María Isabel lo observó con profunda seriedad.
—No soy una niña, sé tomar mis propias decisiones —espetó. Dio la vuelta y se acercó a Tommy, lo miró a los ojos—. Tienes dos minutos.
Thomas escuchó con claridad los reclamos de aquel hombre de impecable imagen y mirada soberbia. Aldo era de los sujetos que veían a los demás por debajo del hombro, o al menos a él lo trataba así.

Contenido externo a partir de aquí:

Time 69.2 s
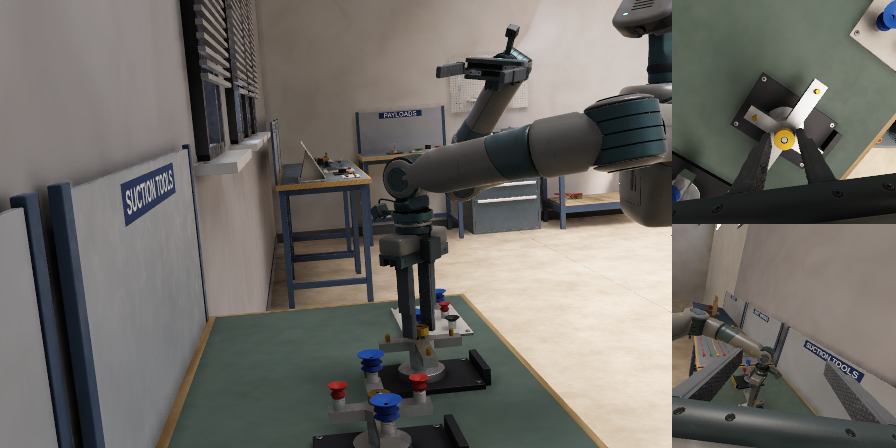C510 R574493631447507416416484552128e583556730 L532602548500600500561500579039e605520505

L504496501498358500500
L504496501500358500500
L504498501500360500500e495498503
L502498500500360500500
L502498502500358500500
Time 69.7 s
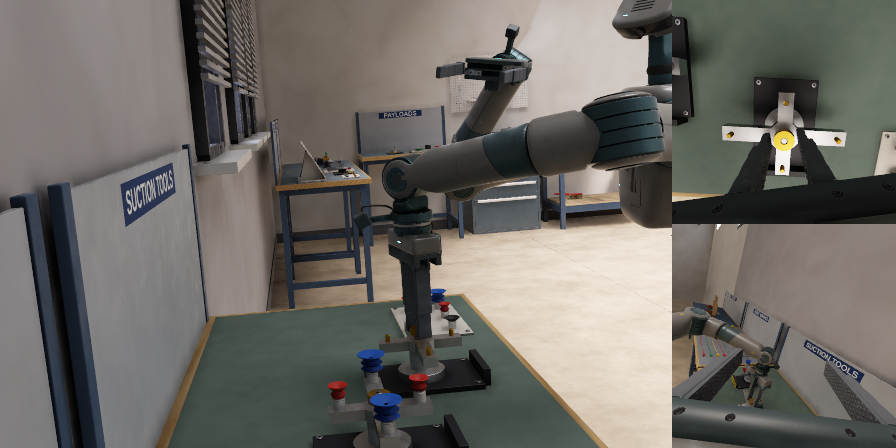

—Solo quiero pedirle que cuide a mi mamá. Sé que no es su obligación, pero nosotros no tenemos familia en Italia. Por favor.
Las súplicas de Tommy conmovieron a María Isabel. Ella era una mujer noble y de buen corazón, además odiaba las injusticias y sabía que con su madre se habían cometido muchas arbitrariedades y abusos.
—La ayudaré, no por ti, sino por ella, y porque soy una mujer que le gusta ayudar a los demás. Así que no me lo tienes que pedir. No la voy a desamparar.
—Gracias —expresó él, la contempló con ternura hasta que los guardias lo tomaron por los brazos y lo sacaron de la corte.
—No entiendo tu empeño de ayudar a los delincuentes —musitó casi gruñendo Aldo.
—Si lo estuviera ayudando, no lo habría condenado. Ayudo a la mamá porque la historia de esa mujer me ha conmovido.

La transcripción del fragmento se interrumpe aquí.